Certainly the plot for the Zygon story arc won a lot of brownie points: It’s the first time in a long time Doctor Who gets blatantly political; where the fiction reflects reality just close enough to make us uncomfortable without quite breaking the illusion. The Osgood box(es) are a great paradoxical plot twist, and the storyline was just complicated enough to keep viewers guessing up to the end without needing too complex of an explanation. It was the first story in a long time — certainly the first of the Capaldi era — that felt relevant.
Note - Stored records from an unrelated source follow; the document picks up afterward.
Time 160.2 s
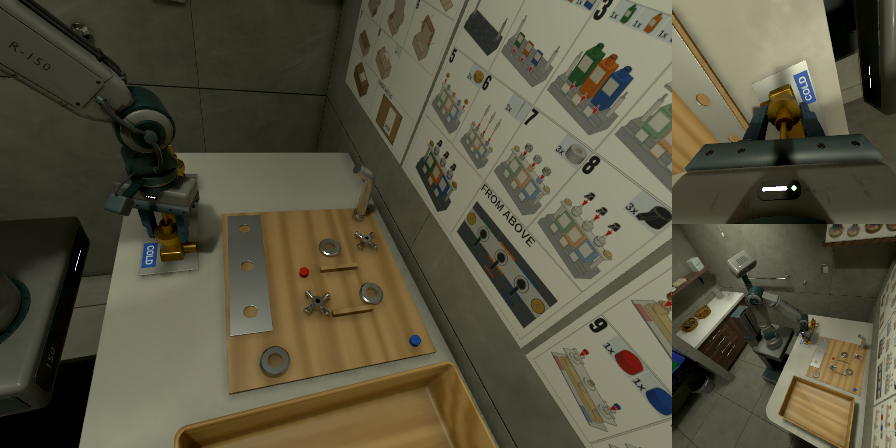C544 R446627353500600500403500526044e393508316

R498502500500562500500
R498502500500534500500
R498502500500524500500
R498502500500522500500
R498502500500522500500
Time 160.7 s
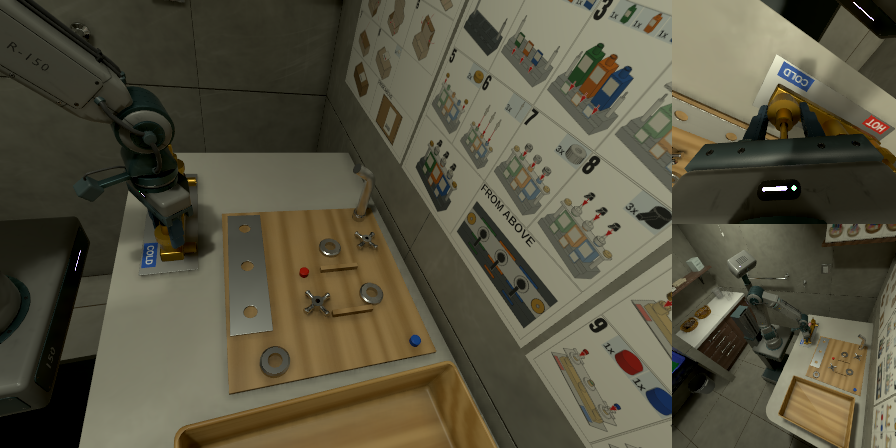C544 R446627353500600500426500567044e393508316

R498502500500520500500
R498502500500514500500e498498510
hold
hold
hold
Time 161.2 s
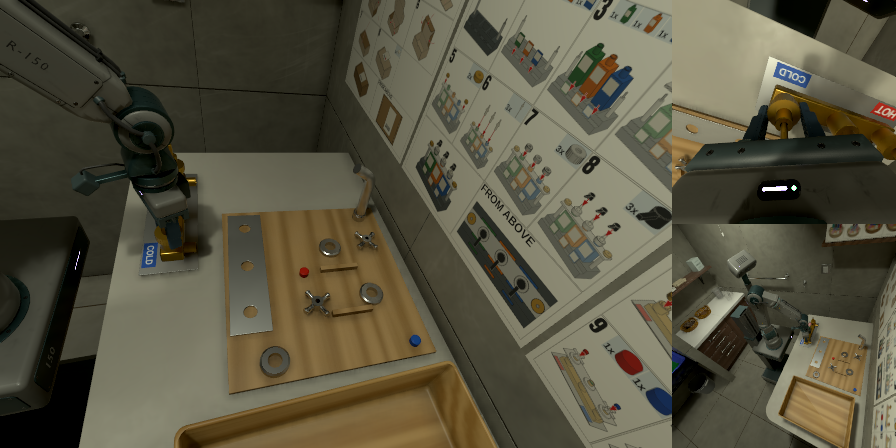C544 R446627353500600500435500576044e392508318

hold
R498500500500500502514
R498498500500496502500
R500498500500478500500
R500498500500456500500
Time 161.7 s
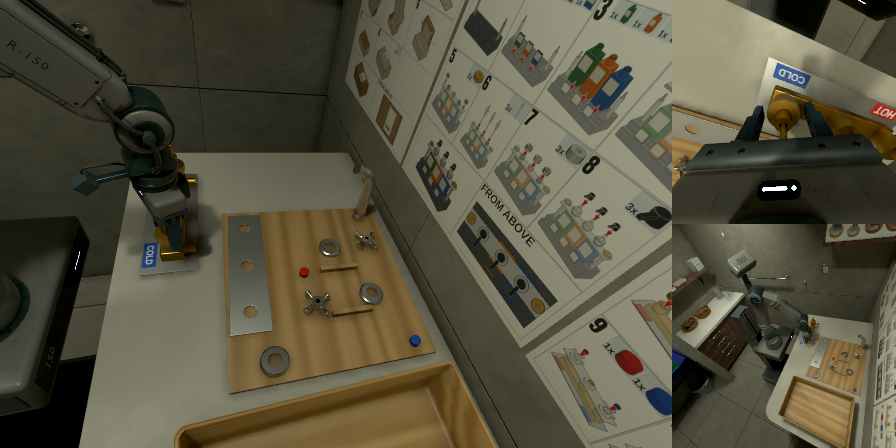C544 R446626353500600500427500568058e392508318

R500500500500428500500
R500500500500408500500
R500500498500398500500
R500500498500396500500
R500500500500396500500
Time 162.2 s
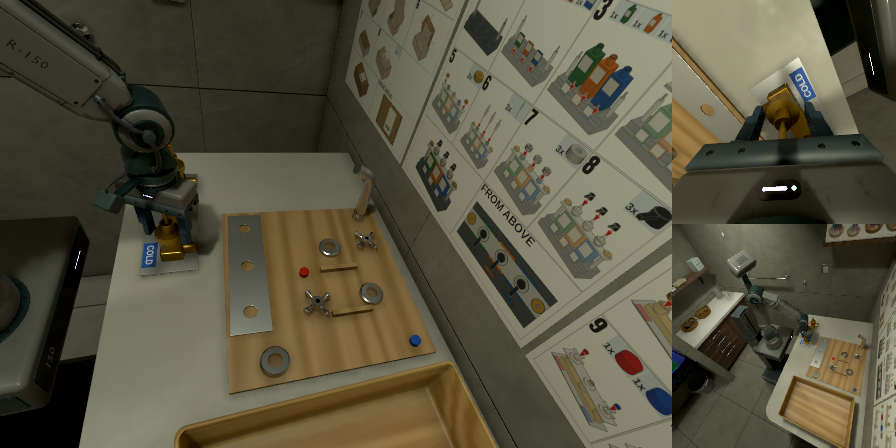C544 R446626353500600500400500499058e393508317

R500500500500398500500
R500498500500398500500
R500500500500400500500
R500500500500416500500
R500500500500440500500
For all the success of the writing, without a doubt the real winner here was Capaldi himself. One of the litmus tests for any actor that’s ever picked up the sonic screwdriver is how believable they can make the inherently unbelievable character; lending credulity to dialogue that, by definition of the show itself, is going to skew towards the campy and absurd. Even if you didn’t dig the “can’t we all just get along” conclusion to The Zygon Inversion, you can’t argue that Capaldi absolutely owned the “cruelty begets cruelty” monologue at the conclusion of the episode. For a couple of minutes at least, a story about a time-traveler in a big blue police box stopping an invasion of radical shape-shifting aliens felt … authentic.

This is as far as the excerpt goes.